Le recours à des cartes d'identification
électronique des électeurs est prévue pour
le prochain scrutin. La participation électorale est toutefois en baisse puisque
moins de 40% des votants se sont présentés aux urnes lors des dernières élections
locales. « L'indifférence à l'égard des élections reflète une indifférence à l'égard du
système politique, affirme M. Sangster.
Beaucoup de nos concitoyens estiment
que leur vote ne changera rien ». Les
Jamaïcains semblent donc remettre leur
cadre institutionnel en question. « Le
manque de transparence détourne les
citoyens de leurs élus - au profit de leaders des collectivités locales.

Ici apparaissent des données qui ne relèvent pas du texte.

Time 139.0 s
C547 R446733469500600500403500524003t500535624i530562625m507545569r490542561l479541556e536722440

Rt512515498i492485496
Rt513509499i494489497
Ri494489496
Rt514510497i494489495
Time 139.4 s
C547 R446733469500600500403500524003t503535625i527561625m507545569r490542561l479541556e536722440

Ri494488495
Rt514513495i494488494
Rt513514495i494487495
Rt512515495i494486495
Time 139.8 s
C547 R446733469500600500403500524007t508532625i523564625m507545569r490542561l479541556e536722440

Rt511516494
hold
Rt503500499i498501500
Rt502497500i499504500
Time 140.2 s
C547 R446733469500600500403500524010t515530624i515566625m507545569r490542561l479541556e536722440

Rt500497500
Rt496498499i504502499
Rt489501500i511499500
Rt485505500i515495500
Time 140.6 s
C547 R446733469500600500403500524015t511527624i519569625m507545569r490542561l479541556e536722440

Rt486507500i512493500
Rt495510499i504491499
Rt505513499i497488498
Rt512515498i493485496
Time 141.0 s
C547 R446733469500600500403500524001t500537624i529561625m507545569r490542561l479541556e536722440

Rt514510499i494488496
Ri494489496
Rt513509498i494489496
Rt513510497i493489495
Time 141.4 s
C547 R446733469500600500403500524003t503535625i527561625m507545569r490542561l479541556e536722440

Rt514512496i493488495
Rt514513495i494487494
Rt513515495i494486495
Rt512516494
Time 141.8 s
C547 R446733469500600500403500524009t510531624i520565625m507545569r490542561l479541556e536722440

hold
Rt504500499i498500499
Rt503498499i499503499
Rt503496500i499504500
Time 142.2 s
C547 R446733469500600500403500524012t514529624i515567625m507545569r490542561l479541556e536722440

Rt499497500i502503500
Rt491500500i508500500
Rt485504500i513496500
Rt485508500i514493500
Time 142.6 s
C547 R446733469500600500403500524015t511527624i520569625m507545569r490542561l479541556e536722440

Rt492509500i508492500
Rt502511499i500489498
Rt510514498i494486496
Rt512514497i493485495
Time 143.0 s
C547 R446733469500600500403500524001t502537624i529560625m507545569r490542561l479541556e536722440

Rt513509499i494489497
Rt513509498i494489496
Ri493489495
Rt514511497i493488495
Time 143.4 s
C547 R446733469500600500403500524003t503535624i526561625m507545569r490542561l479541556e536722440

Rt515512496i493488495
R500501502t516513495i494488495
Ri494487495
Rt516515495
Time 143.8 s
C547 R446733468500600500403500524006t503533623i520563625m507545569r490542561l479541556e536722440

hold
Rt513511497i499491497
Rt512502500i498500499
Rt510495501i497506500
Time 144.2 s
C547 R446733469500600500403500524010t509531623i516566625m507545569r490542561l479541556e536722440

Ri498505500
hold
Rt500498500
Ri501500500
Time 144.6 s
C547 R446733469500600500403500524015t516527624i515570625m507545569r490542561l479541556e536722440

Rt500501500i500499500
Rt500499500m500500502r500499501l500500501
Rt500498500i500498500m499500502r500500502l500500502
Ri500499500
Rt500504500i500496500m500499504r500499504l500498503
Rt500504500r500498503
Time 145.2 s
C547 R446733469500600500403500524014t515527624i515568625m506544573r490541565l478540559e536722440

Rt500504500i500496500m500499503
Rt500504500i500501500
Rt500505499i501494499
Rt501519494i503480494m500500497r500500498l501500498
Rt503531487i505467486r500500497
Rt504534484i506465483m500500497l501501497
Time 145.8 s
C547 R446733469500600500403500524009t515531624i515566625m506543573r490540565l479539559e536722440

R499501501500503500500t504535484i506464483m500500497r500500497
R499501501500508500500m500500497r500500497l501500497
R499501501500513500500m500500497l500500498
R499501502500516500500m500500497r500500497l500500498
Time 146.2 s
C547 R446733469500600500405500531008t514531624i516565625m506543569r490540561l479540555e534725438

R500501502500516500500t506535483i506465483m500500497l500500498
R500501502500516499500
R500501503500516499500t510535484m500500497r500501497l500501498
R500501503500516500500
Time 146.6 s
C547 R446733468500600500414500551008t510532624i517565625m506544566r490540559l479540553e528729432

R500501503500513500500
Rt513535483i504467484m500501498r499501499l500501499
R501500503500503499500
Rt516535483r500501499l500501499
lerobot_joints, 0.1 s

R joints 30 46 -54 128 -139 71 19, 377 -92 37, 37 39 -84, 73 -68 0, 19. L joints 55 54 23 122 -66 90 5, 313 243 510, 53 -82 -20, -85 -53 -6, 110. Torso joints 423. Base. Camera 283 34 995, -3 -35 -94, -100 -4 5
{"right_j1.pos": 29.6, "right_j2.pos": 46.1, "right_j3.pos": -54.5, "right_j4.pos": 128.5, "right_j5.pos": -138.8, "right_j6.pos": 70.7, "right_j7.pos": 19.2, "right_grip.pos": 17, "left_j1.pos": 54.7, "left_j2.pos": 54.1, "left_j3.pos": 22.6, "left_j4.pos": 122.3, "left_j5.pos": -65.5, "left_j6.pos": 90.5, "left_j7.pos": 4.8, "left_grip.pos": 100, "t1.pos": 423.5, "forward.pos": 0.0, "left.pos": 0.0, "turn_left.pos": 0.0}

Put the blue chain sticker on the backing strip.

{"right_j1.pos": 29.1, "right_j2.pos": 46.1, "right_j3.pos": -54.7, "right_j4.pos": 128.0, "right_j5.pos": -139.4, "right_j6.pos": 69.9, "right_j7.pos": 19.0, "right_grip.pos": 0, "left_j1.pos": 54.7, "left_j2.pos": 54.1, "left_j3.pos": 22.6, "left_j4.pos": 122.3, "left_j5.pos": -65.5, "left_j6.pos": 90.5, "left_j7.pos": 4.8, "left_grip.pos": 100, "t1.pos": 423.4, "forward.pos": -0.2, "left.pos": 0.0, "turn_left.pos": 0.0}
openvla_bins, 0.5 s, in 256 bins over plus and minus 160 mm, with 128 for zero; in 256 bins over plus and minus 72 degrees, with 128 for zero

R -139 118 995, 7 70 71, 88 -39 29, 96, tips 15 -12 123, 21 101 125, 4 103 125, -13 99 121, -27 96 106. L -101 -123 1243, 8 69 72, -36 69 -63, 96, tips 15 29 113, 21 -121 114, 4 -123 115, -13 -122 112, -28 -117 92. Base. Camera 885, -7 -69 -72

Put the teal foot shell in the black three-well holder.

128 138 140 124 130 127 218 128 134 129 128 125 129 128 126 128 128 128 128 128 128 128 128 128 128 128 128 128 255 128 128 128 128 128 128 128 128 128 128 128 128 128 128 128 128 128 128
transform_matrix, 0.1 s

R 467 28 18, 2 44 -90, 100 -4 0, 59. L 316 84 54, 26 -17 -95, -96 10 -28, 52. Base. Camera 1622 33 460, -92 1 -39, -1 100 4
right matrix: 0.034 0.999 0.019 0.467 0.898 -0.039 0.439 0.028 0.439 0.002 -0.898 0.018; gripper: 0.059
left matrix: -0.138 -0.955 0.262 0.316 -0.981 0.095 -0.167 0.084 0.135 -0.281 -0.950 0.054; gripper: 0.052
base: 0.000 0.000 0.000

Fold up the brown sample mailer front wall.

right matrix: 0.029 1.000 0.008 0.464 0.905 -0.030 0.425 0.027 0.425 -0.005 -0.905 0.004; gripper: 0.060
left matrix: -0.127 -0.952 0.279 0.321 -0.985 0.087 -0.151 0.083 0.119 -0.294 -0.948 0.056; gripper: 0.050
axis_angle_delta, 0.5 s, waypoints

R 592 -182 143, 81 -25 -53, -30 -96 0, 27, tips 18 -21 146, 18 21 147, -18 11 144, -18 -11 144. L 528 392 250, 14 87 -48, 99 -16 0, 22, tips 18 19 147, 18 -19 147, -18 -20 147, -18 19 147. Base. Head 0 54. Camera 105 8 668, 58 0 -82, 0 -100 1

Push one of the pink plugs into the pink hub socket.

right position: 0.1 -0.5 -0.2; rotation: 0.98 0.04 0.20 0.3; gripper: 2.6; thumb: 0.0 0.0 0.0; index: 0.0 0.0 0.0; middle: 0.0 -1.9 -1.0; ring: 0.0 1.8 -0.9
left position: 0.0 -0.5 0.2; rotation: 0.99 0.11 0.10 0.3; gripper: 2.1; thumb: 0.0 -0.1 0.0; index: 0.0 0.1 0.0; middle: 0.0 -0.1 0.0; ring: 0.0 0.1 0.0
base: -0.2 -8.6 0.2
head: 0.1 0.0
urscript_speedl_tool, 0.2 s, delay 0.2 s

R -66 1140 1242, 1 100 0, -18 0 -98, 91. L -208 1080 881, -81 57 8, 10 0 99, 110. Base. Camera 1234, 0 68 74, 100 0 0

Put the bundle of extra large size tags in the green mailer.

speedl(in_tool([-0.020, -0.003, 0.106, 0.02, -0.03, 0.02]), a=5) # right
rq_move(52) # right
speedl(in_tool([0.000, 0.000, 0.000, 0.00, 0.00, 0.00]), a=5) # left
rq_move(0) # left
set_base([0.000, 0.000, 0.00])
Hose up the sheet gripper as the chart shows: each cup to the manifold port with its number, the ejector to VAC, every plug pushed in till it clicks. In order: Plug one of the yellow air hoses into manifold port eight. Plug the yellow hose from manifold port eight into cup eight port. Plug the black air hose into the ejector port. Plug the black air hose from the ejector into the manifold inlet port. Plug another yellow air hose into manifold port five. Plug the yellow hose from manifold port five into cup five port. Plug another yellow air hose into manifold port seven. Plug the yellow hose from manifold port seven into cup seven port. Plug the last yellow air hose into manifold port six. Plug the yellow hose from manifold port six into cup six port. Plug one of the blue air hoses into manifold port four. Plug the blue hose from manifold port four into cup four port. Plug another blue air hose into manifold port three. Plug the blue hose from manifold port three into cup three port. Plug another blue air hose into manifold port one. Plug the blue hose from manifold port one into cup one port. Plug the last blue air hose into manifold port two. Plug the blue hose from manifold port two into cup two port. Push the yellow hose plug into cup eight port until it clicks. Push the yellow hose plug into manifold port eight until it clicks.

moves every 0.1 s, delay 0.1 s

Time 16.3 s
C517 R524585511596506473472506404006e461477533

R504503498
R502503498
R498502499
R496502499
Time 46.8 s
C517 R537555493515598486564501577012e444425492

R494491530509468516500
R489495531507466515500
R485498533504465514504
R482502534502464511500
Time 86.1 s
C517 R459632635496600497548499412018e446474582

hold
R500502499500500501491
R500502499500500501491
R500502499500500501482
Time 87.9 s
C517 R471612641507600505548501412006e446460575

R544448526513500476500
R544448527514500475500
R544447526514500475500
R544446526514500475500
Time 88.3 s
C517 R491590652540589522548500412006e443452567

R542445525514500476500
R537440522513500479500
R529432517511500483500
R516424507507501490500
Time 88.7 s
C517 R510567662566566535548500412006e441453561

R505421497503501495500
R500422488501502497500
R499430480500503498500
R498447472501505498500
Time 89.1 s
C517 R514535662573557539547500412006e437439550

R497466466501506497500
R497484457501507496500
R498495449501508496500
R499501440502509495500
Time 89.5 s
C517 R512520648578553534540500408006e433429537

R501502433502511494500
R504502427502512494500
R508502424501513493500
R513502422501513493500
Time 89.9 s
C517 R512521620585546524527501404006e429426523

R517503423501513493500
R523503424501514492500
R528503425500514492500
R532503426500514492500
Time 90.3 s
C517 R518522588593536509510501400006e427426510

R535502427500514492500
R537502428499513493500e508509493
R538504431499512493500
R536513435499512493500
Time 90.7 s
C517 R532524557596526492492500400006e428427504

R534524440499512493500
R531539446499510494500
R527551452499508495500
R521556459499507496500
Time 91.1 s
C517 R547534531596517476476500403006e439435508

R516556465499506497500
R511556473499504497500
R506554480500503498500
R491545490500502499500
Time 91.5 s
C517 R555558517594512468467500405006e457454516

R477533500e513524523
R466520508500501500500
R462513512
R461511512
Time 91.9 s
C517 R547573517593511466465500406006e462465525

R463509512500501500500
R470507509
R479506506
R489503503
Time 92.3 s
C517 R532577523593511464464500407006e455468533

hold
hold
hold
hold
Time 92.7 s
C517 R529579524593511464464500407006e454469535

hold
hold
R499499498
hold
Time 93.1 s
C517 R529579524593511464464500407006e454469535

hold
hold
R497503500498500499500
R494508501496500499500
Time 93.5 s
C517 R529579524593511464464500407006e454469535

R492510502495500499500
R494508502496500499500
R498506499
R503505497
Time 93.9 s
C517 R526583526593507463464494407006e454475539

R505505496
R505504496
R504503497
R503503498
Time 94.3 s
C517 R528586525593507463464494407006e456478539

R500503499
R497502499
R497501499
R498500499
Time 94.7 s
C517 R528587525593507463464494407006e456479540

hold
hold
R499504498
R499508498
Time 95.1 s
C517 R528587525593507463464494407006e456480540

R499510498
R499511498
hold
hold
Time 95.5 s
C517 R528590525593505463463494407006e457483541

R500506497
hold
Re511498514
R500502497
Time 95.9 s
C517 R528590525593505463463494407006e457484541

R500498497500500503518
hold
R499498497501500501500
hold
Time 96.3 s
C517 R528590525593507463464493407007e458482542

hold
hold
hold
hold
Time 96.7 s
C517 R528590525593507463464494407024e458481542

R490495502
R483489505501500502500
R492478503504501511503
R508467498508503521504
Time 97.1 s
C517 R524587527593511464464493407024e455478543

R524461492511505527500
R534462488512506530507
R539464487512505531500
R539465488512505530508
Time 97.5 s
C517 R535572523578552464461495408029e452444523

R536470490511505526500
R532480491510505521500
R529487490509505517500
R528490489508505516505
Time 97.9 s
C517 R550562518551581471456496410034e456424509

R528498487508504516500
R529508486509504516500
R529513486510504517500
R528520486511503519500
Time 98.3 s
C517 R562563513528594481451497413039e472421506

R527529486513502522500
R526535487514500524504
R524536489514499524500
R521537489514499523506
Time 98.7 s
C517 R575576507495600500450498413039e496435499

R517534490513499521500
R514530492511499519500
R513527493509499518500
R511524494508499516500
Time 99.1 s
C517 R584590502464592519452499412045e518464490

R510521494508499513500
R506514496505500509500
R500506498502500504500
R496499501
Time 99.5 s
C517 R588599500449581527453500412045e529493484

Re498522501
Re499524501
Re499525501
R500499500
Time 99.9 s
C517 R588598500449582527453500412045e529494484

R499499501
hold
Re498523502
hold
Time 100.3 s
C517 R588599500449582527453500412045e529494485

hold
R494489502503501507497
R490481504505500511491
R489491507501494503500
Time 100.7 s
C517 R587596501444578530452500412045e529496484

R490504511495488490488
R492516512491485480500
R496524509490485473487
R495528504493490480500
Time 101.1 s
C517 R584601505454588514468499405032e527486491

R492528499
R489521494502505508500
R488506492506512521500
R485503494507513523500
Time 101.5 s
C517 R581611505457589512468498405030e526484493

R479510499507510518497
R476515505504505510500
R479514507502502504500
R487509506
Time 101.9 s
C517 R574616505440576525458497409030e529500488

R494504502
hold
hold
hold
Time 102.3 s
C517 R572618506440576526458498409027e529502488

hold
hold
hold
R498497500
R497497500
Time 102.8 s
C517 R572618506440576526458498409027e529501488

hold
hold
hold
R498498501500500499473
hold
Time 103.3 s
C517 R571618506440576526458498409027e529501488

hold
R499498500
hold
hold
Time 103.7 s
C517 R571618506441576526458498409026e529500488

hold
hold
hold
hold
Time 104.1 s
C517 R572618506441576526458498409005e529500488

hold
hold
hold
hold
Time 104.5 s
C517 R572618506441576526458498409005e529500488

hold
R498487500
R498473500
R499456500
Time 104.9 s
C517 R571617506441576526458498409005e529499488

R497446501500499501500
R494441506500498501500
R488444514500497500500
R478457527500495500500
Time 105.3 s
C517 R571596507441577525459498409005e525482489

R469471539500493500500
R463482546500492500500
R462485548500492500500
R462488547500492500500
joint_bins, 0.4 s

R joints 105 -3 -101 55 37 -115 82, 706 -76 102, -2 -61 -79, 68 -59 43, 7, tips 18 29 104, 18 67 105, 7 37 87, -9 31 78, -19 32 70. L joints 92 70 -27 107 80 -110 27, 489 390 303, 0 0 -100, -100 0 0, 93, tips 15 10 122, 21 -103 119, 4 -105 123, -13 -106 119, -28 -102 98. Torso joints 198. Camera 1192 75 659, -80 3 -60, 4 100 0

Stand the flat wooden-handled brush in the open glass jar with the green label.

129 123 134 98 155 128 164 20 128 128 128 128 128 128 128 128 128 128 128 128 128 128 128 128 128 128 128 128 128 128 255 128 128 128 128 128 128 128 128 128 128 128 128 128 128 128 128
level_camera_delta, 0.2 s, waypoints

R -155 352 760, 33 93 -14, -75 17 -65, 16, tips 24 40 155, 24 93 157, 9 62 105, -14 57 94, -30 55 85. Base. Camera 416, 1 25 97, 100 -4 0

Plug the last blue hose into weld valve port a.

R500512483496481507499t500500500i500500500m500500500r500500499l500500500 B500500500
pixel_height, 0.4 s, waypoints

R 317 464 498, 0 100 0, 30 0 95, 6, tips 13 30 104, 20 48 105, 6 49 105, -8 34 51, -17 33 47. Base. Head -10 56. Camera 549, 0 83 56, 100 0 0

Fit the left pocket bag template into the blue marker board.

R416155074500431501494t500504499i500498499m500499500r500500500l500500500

Le manque de
confiance dans le système judiciaire et la
police a donné lieu à des manifestations
de rue. Le sauvetage même du secteur financier a été perçu par certains comme une
récompense du gouvernement à la mauvaise gestion. »
M. Sangster n'est pas le seul à penser
de la sorte. La manifestation contre l'augmentation de la taxe sur le carburant est
un exemple « de violence extrême qui
entre en résonance avec le mécontentement économique », affirme Peter Moses,
président de la commission chargée de
trouver des solutions. L'absence d'expansion économique, le manque de perspectives pour les jeunes et le phénomène
d'exclusion ont été, plutôt que le prix de
l'essence, les causes réelles de cette
protestation. Pour Trevor Monroe, la
réponse doit probablement être trouvée
dans une plus grande transparence et des
mécanismes plus adéquats de réparation:
la Police Complaints Authority existe mais
personne ne sait où ni comment y faire
appel ! » Soucieux de l'opinion publique, le
gouvernement a organisé une vaste table
ronde en janvier pour évoquer la plupart
des domaines problématiques. Une législation est à l'étude en vue de réformer la
Constitution, d'instituer une Charte des
Droits et de mettre en place des mécanismes anti-corruption.
Dans son analyse de l'expérience jamaïcaine, le Professeur Rex Nettleford affirme
que « trente-sept ans ne représentent pas
une période très longue dans l'histoire d'un
pays, quel qu'il soit. La Jamaïque a encore
beaucoup d'étapes à franchir, que ce soit
en tant que nation ou en tant que société.
Il est amusant de constater que l'on imagine que l'indépendance règle tout du jour
au lendemain. N'oublions pas que les
Etats-Unis, 90 ans après leur indépendance, ont connu l'une des guerres les
plus sanglantes de l'histoire du monde. Or
la Jamaïque en est encore à définir son
identité et sa finalité. » Tout au long de leur
histoire, les Jamaïcains ont trouvé l'espoir
dans leur désespoir. Leur optimisme et
leur foi inébranlable dans leur capacité de
survie et de rédemption ont forgé leur caractère et inspiré leur culture.